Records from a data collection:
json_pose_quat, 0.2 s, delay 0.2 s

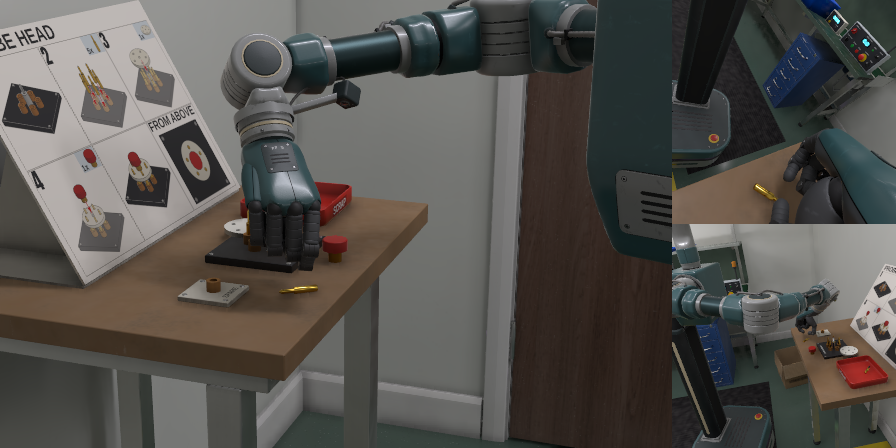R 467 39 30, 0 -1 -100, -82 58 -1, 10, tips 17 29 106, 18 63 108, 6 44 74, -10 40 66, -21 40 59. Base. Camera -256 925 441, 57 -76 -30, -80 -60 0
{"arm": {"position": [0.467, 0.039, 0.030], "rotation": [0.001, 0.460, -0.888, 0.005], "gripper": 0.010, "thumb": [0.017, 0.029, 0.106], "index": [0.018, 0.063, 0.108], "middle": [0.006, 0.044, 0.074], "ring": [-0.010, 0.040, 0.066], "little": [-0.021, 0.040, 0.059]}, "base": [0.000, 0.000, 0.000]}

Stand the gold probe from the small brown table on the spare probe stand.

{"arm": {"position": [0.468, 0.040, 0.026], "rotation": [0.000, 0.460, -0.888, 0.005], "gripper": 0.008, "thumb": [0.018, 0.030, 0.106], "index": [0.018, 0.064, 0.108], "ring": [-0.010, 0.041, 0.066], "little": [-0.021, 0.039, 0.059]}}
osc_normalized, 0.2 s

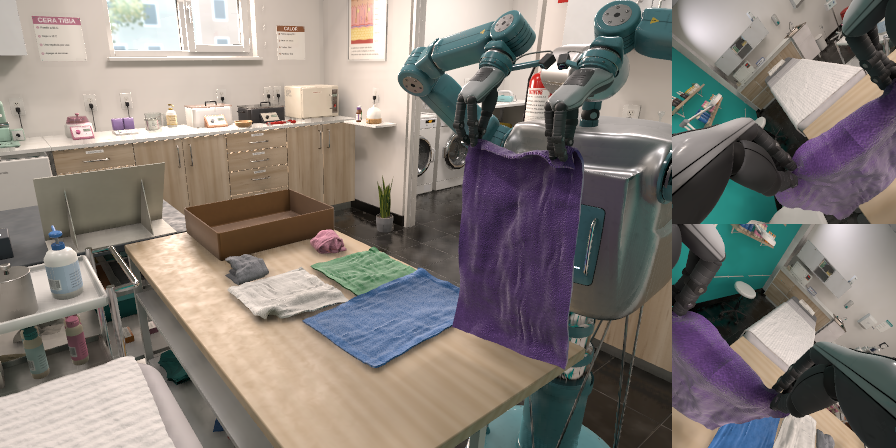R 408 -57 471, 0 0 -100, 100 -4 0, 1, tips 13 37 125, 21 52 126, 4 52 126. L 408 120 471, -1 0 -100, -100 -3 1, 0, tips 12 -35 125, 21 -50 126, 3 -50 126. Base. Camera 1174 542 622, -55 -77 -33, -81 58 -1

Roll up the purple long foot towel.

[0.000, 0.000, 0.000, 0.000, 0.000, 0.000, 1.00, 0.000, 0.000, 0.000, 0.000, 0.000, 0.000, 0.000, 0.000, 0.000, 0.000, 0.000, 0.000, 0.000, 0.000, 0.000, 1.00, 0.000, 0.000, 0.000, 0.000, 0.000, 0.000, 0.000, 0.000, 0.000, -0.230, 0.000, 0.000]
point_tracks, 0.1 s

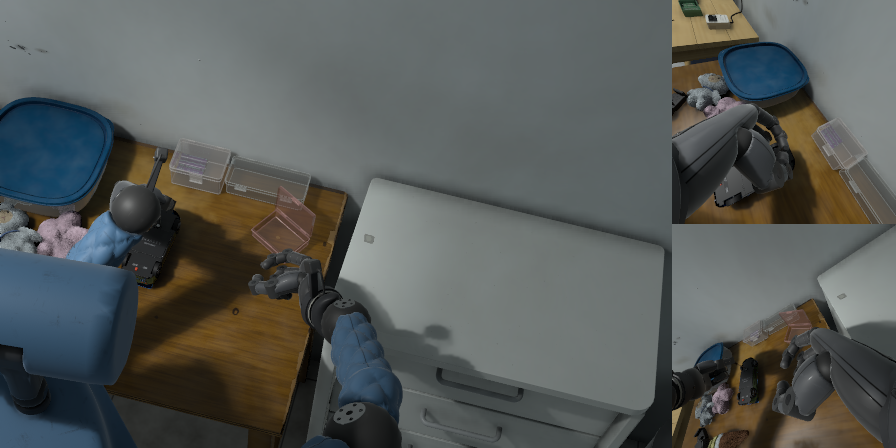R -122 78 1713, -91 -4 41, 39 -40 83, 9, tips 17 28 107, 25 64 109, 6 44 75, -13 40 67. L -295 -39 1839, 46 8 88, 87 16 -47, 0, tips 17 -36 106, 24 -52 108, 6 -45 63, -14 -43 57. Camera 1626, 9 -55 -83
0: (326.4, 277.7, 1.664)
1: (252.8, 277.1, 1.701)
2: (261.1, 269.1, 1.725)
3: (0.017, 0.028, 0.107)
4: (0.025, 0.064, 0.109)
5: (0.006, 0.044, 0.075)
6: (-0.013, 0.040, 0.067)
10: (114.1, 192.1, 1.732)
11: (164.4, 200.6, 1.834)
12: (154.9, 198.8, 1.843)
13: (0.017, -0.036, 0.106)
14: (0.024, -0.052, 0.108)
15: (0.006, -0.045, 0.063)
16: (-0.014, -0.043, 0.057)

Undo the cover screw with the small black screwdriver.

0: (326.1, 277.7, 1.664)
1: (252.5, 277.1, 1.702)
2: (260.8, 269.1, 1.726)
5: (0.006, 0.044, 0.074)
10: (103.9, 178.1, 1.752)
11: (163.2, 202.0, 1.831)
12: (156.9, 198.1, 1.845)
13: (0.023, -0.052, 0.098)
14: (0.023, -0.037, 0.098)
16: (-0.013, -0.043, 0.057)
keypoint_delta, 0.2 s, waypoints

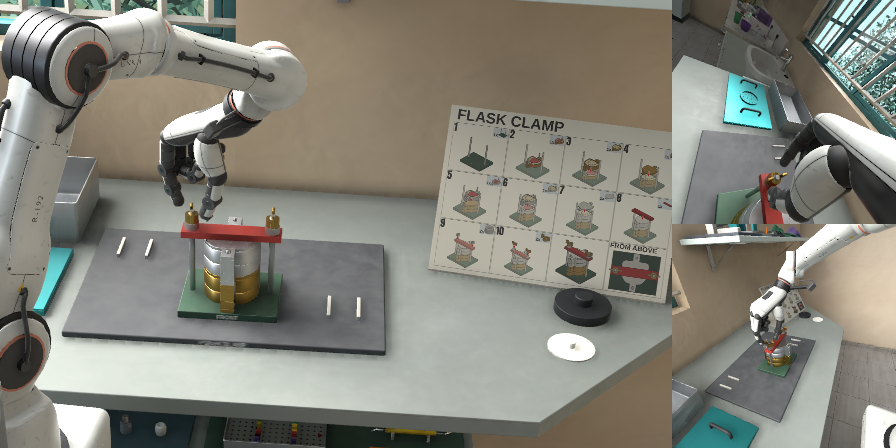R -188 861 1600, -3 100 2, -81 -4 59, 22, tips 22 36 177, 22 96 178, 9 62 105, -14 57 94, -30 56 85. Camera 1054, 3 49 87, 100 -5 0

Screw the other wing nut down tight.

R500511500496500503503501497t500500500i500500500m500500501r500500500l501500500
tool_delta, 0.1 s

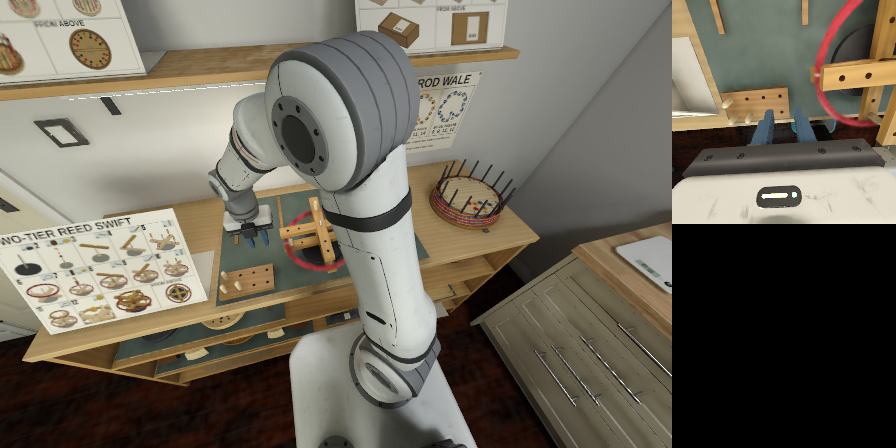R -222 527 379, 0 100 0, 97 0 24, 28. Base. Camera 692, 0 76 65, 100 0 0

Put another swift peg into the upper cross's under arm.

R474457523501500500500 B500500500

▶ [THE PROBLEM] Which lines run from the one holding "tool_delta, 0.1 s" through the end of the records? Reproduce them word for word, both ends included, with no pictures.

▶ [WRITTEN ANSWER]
tool_delta, 0.1 s

R -222 527 379, 0 100 0, 97 0 24, 28. Base. Camera 692, 0 76 65, 100 0 0

Put another swift peg into the upper cross's under arm.

R474457523501500500500 B500500500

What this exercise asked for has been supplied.